Team Lotus boss Tony Fernandes has stepped up his bitter fight with rival Group Lotus as both compete for the affection of home fans at this weekend's Formula One Malaysian Grand Prix.
The two groups are currently contesting a court case in London over the rights to the Lotus name in F1.
Fernandes, a Malaysian who is chief of budget carrier Air Asia, claims he bought the naming rights to the iconic F1 brand ahead of the 2010 season.
However Group Lotus - which makes Lotus road cars and whose parent company is the the Malaysian government-owned car company Proton - has entered the sport this year as the chief sponsor of the Renault team and claims it holds the legal rights to the name.
Heading into this weekend's race, Fernandes made pointed remarks about Group Lotus, and the Mercedes team which is sponsored by the Malaysian government oil company Petronas.
"There will be three teams here with links to Malaysia, but only one team that has Malaysian blood running deep in its veins, with Malaysian staff contributing to our growth at every level and which has been built from the ground up in the same style as Formula One's grandee teams," Fernandes said.
"We are enormously proud of what we have already achieved in just 18 months and we have done it through hard work and dedication, not by buying seemingly instant success through stickers on a car."
Proton managing director Syed Zainal Abidin Syed Mohamed Tahir was measured in his response Thursday, saying the Renault sponsorship was part of a considered marketing strategy as Lotus aims to strengthen its hand in the luxury car market.

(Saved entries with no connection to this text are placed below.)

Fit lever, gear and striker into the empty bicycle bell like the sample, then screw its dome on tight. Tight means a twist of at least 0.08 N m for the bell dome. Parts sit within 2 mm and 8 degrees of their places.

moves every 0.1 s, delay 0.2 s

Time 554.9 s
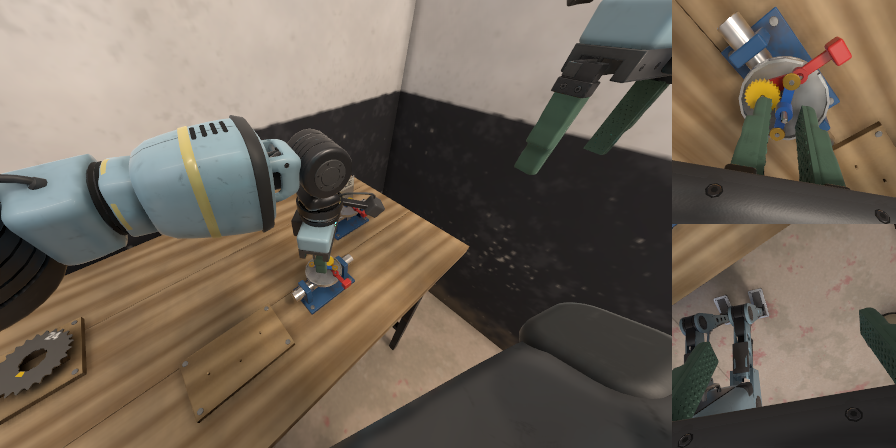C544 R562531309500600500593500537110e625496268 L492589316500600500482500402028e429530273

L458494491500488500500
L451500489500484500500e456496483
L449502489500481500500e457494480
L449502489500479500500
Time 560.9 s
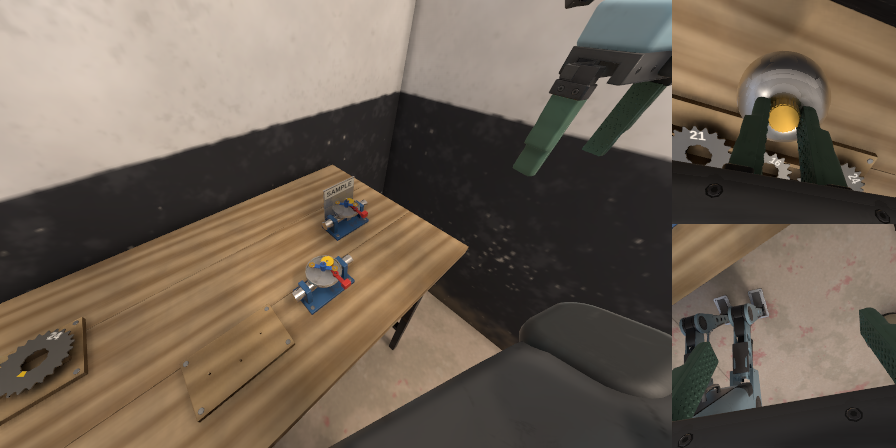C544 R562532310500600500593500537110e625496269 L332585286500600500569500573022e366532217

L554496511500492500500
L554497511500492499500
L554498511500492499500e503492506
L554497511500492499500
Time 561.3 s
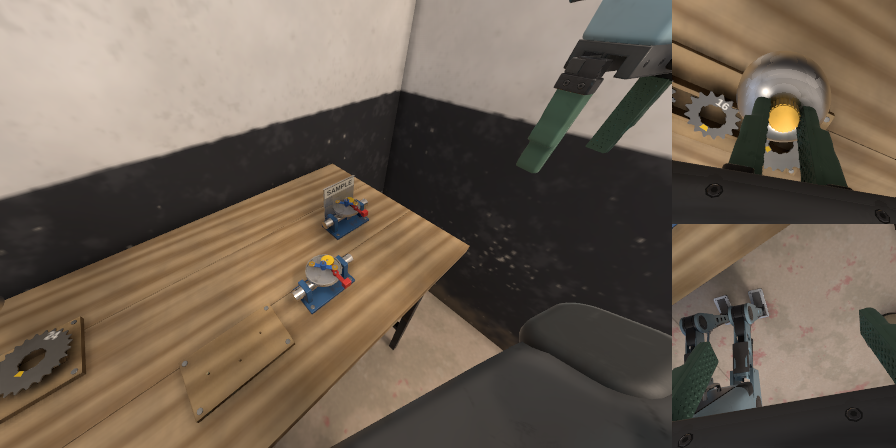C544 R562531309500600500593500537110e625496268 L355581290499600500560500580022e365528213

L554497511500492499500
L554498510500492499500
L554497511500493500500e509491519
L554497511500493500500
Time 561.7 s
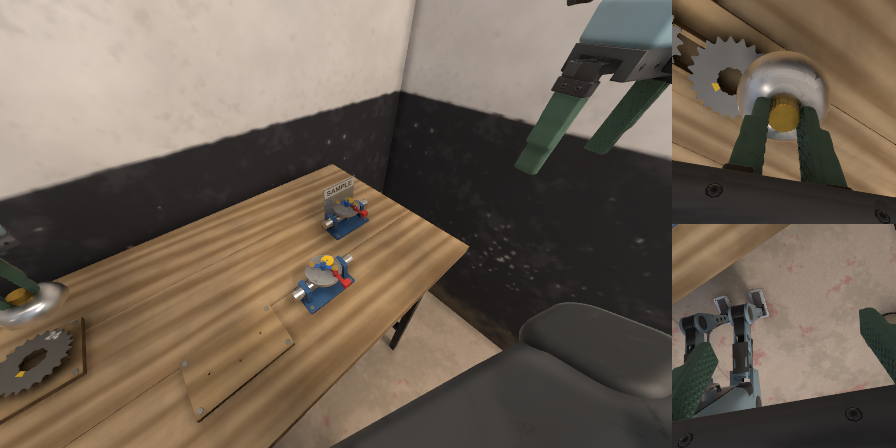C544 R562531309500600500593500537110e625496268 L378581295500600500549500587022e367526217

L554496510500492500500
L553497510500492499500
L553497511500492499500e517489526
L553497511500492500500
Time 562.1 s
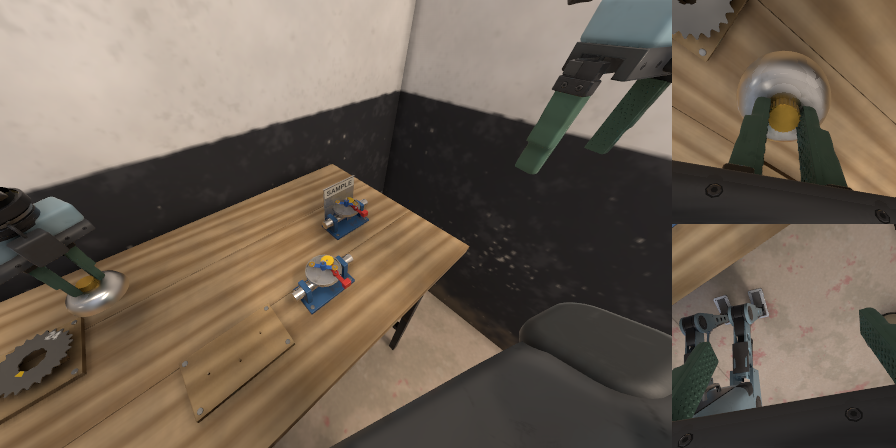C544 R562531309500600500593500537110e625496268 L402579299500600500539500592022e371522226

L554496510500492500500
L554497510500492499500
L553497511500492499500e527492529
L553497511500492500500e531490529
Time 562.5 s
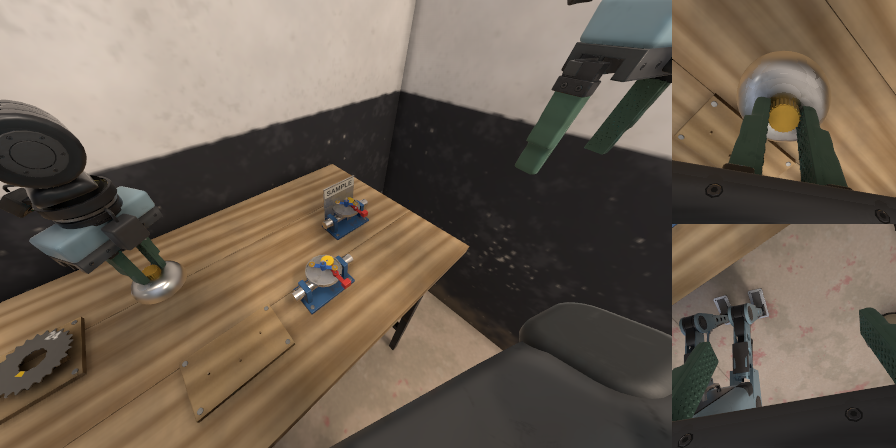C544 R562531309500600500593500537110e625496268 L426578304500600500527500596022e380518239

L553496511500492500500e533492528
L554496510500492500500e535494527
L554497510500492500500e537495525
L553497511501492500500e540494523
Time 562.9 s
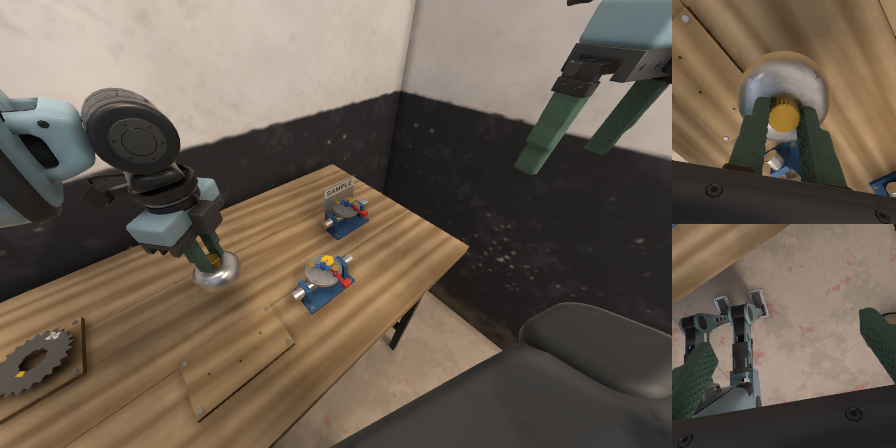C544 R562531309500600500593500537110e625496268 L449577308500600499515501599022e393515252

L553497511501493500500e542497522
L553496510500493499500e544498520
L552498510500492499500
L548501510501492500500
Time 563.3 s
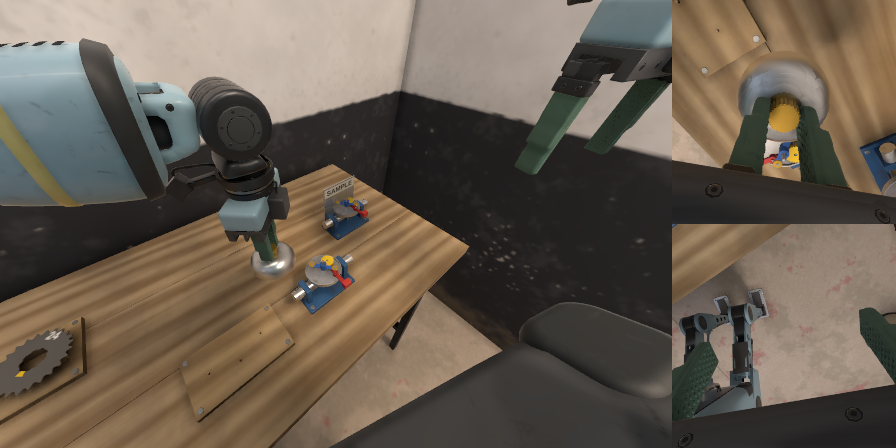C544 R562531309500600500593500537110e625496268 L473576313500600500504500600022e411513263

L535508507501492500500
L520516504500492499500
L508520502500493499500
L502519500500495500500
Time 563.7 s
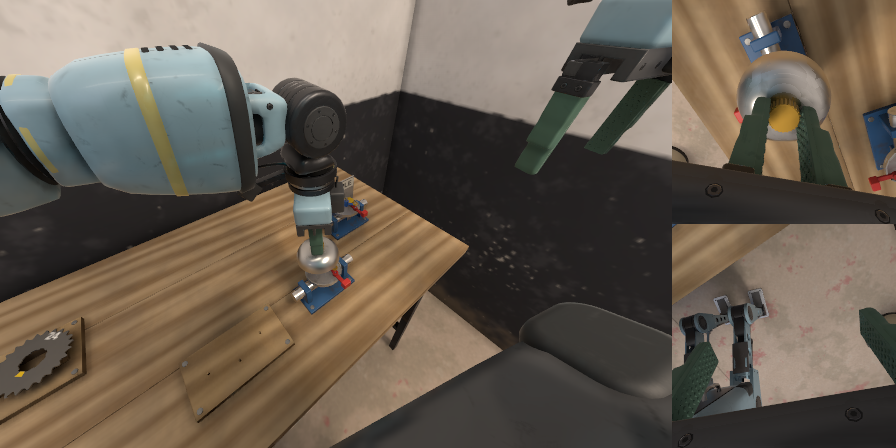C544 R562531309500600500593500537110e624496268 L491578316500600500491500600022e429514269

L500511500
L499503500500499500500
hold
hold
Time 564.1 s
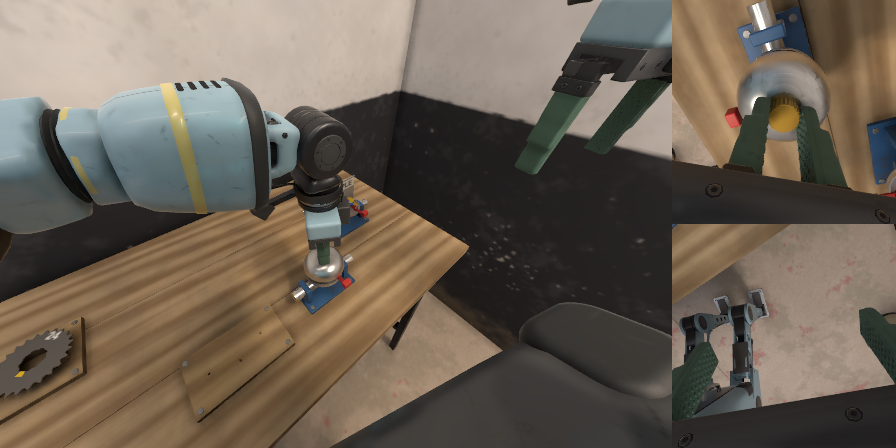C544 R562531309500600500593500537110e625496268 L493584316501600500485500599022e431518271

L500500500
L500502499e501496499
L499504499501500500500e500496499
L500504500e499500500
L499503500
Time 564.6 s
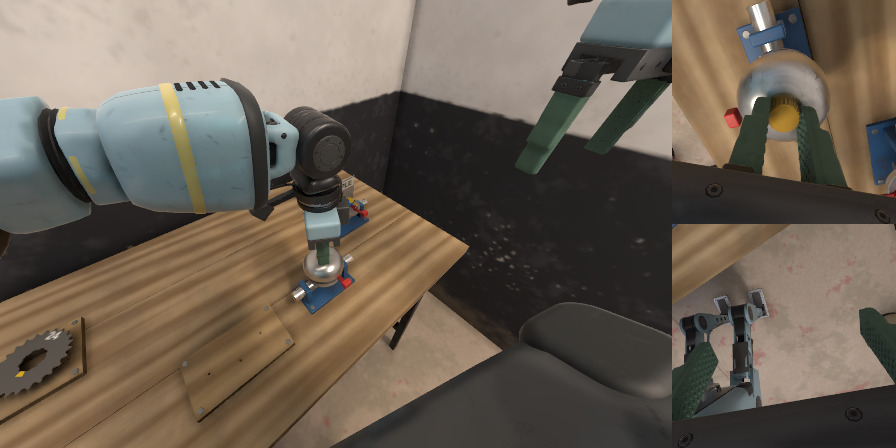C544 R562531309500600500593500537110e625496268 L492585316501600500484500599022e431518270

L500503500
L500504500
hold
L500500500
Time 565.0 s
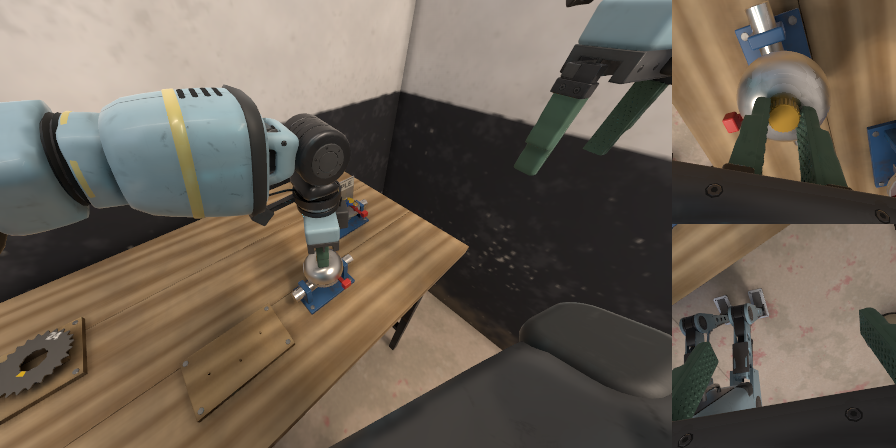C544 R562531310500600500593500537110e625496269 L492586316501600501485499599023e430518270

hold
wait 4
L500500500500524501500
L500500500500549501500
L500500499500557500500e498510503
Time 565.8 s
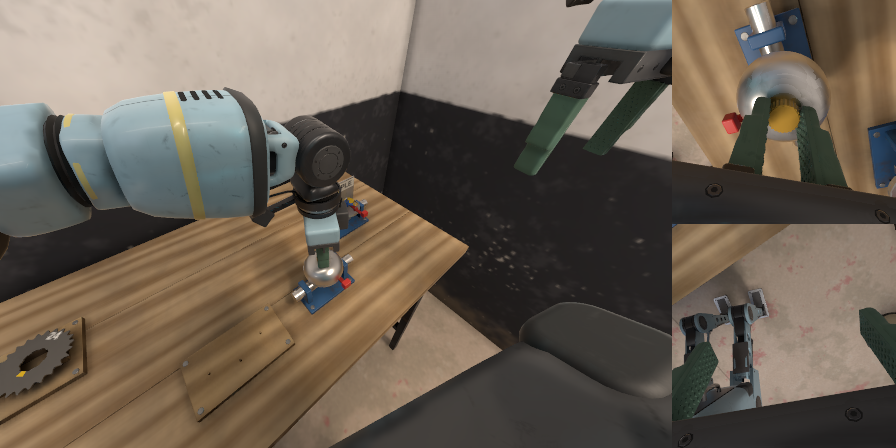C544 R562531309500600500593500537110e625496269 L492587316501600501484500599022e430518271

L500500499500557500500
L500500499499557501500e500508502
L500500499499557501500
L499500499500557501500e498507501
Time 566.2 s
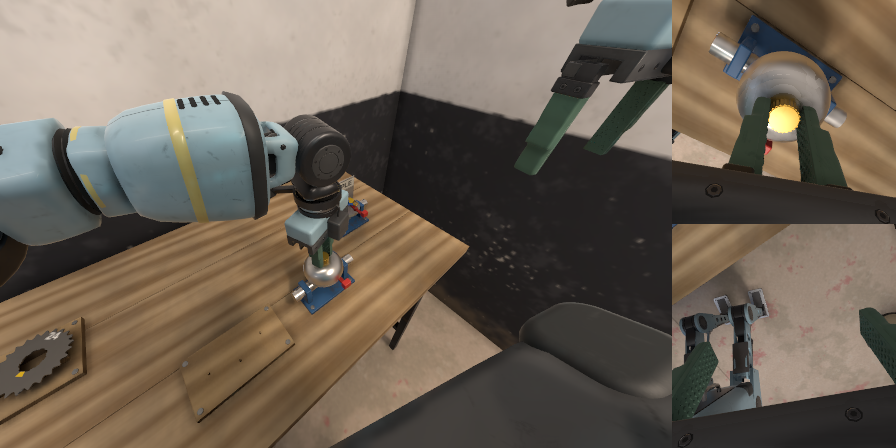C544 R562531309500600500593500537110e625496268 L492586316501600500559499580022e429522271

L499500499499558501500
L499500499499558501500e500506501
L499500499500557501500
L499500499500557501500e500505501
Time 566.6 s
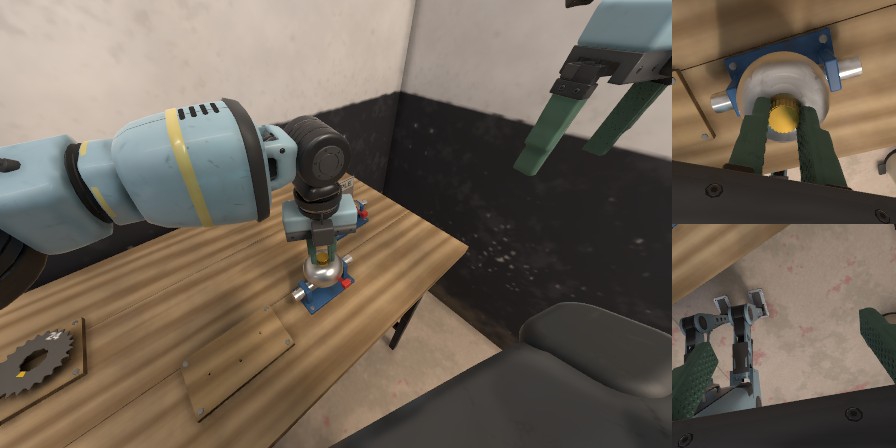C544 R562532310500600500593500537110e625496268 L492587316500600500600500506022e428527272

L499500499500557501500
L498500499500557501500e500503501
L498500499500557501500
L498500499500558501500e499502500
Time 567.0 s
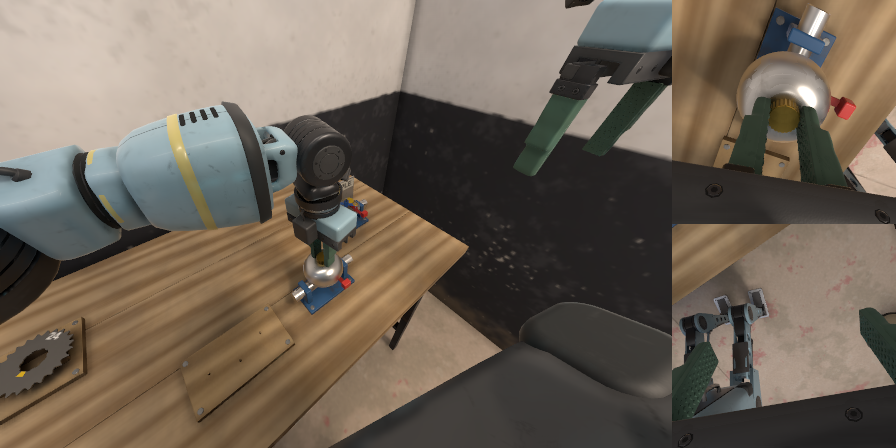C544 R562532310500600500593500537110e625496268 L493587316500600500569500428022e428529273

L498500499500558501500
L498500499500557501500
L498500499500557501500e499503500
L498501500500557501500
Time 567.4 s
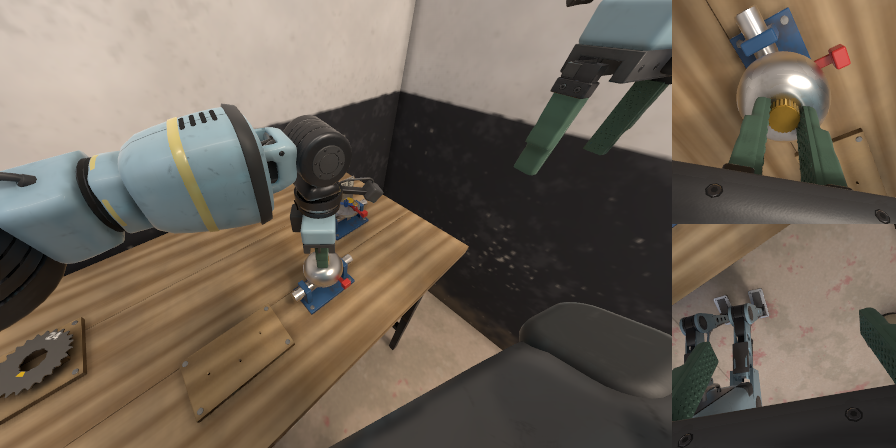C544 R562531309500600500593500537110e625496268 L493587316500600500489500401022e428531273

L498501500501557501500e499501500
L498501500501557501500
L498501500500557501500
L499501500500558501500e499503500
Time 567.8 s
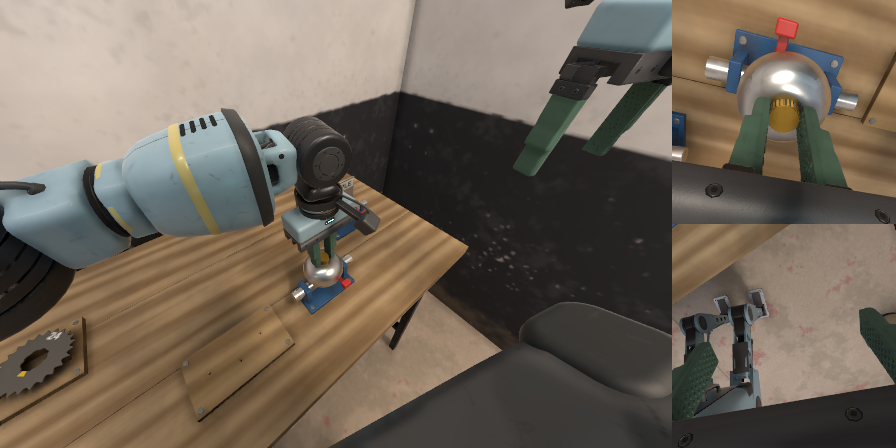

"Lotus is an iconic brand as it is," he said. "But to support the development of the five cars in the future, we have to start the journey of branding. So it is a business decision and we believe that the branding and marketing opportunity in Formula One for Lotus in particular is very high and that is again an example set by Ferrari, Mercedes, and so on.
"We have never said that we are a Malaysian company going to Formula One. It is a Lotus association and obviously as the shareholder of Proton, we are a national car company, there is some Malaysian involvement. The way we want to do it is very subtle, and very systematic and done properly."
The legal case between the two groups continues in London, with a judgement expected this month.